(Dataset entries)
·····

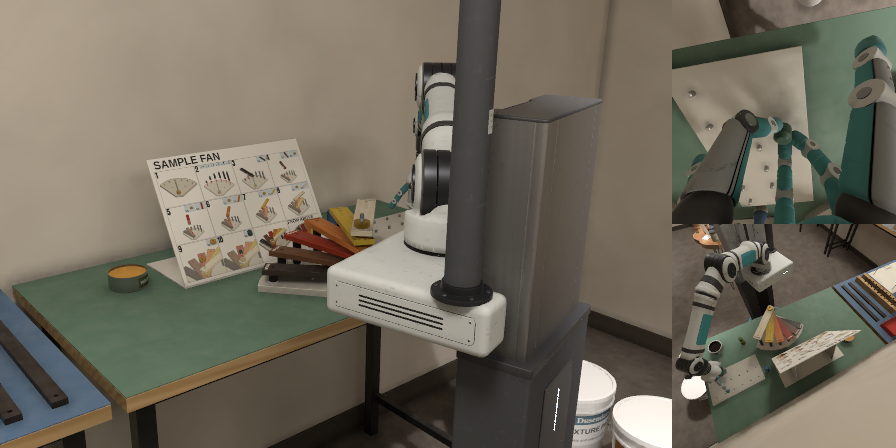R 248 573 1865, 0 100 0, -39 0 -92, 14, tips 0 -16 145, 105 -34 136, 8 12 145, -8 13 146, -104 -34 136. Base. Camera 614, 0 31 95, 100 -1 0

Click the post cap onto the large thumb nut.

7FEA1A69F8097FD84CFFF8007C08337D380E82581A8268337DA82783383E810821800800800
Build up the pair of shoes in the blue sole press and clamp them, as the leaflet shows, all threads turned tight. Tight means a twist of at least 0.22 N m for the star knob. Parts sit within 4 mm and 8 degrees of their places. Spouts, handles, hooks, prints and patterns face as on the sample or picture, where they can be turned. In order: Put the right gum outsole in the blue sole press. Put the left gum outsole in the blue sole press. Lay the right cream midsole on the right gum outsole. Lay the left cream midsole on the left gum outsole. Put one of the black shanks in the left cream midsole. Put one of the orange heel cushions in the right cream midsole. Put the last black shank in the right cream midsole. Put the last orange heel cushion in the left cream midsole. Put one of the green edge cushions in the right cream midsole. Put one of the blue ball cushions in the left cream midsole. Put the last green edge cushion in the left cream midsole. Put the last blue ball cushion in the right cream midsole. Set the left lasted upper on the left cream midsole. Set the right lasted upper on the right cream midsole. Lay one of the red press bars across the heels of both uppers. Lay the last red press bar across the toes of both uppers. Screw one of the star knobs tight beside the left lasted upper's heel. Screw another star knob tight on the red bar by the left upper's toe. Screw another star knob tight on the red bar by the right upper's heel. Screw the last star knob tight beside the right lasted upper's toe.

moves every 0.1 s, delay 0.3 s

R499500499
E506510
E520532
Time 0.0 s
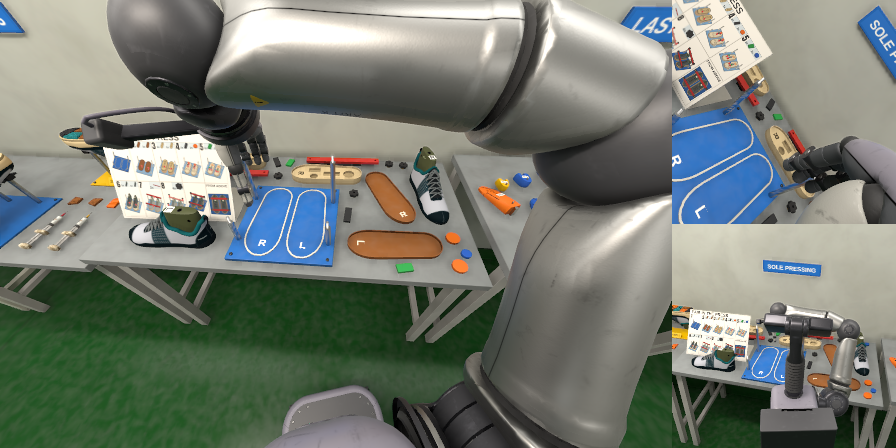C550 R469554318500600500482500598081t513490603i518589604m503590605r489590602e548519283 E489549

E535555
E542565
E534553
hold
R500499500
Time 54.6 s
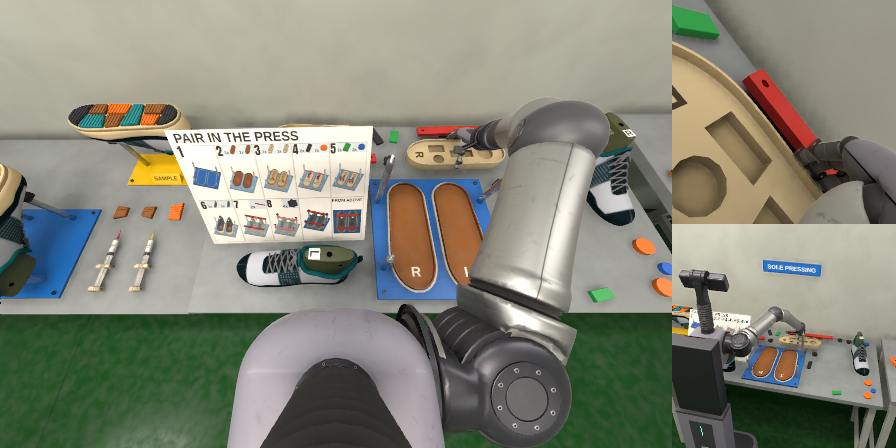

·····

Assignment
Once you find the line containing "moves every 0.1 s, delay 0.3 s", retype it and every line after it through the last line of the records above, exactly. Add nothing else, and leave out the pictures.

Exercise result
moves every 0.1 s, delay 0.3 s

R499500499
E506510
E520532
Time 0.0 s
C550 R469554318500600500482500598081t513490603i518589604m503590605r489590602e548519283 E489549

E535555
E542565
E534553
hold
R500499500
Time 54.6 s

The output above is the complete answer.